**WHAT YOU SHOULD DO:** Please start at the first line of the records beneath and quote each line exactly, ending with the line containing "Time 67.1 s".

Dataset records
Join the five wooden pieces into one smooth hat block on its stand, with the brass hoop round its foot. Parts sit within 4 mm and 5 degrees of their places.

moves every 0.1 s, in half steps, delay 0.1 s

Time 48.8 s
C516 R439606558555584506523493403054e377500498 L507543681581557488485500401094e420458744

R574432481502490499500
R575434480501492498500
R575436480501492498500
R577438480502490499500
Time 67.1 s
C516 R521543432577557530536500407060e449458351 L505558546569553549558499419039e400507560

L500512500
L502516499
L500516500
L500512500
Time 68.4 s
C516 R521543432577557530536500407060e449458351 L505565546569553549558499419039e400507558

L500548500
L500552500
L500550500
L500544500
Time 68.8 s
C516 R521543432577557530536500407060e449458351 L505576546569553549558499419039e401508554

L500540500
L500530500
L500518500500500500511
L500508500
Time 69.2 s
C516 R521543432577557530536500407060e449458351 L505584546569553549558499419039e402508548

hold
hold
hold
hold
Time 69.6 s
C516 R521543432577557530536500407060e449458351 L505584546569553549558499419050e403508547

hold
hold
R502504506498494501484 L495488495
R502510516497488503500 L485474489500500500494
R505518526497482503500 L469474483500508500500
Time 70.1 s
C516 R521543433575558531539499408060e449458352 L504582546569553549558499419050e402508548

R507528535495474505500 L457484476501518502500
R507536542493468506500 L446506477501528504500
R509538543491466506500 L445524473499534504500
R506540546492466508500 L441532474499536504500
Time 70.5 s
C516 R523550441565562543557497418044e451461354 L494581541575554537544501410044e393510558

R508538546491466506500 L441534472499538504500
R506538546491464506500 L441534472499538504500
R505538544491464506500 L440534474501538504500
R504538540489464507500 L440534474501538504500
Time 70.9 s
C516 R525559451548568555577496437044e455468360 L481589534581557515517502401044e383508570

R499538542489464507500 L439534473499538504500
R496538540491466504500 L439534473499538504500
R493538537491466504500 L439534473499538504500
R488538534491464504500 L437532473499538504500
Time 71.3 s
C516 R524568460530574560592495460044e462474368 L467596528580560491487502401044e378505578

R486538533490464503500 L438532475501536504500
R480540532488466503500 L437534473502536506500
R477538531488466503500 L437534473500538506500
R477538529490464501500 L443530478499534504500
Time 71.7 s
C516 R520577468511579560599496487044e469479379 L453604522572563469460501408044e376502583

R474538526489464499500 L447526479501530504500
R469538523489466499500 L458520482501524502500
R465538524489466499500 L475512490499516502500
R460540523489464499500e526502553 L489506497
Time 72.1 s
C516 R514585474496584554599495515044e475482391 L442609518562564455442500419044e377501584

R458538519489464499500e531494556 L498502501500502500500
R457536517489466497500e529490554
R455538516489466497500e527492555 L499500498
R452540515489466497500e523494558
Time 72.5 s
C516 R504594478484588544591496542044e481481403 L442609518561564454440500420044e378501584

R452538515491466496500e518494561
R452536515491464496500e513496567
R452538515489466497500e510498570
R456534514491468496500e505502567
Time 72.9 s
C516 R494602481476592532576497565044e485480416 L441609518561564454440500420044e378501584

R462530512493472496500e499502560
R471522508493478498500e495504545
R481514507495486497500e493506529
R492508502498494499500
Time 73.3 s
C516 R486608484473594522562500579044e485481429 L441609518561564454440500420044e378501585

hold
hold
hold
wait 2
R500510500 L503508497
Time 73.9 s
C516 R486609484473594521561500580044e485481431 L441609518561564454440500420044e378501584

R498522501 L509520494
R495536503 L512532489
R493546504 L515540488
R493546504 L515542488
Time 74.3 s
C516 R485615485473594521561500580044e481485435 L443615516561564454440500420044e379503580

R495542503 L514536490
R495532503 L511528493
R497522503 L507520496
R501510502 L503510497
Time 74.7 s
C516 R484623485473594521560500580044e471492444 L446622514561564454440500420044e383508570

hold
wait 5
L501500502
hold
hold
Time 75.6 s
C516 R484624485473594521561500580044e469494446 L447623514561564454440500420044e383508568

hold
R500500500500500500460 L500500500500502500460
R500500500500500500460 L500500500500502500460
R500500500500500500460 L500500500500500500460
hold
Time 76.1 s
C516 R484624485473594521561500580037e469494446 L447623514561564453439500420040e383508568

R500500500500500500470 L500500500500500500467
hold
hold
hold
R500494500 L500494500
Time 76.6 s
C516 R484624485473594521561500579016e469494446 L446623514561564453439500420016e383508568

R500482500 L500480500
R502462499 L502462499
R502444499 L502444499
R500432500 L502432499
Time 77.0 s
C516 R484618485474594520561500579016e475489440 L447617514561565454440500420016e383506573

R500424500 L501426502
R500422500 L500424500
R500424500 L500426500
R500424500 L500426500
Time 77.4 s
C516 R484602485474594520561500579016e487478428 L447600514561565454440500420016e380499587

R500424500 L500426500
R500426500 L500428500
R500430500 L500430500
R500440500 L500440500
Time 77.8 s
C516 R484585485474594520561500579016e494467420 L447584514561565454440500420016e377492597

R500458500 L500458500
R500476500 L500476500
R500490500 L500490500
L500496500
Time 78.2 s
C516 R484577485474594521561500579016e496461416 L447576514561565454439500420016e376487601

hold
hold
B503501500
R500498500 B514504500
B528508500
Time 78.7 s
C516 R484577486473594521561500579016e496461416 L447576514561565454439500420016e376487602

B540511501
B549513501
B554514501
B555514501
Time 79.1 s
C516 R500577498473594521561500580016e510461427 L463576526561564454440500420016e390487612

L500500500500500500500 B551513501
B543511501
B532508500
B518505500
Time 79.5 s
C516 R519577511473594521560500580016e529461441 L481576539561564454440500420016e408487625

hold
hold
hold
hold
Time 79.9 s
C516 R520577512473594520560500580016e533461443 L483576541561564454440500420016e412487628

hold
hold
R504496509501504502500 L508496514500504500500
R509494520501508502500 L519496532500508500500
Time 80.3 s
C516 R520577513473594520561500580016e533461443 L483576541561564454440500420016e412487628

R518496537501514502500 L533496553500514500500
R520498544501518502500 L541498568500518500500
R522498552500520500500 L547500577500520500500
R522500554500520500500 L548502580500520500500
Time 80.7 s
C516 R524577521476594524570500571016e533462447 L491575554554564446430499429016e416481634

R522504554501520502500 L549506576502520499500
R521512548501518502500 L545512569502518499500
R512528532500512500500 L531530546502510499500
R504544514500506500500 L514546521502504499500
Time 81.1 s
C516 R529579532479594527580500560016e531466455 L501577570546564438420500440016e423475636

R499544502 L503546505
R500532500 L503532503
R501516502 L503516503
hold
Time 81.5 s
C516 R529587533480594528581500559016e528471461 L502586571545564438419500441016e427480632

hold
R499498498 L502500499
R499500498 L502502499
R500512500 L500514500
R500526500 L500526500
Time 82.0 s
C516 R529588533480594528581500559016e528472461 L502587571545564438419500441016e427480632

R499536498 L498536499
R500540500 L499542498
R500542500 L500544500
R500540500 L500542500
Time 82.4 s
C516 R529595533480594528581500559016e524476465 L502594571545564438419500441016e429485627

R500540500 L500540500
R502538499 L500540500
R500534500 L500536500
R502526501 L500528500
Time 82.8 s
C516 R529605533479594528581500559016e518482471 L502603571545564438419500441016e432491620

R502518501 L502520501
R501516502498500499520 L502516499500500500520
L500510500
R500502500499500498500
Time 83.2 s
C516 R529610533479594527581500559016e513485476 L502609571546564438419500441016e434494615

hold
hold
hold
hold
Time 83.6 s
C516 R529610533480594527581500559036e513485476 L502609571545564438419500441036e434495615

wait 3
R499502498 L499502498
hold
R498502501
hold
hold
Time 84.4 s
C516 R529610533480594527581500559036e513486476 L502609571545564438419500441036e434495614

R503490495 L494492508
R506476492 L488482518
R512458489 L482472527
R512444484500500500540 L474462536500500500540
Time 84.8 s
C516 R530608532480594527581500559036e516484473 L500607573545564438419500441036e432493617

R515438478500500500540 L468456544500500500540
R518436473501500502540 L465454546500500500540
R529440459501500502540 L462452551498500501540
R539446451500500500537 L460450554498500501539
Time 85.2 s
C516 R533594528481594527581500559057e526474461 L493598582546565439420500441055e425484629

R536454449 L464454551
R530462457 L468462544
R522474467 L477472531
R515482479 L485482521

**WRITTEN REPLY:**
Join the five wooden pieces into one smooth hat block on its stand, with the brass hoop round its foot. Parts sit within 4 mm and 5 degrees of their places.

moves every 0.1 s, in half steps, delay 0.1 s

Time 48.8 s
C516 R439606558555584506523493403054e377500498 L507543681581557488485500401094e420458744

R574432481502490499500
R575434480501492498500
R575436480501492498500
R577438480502490499500
Time 67.1 s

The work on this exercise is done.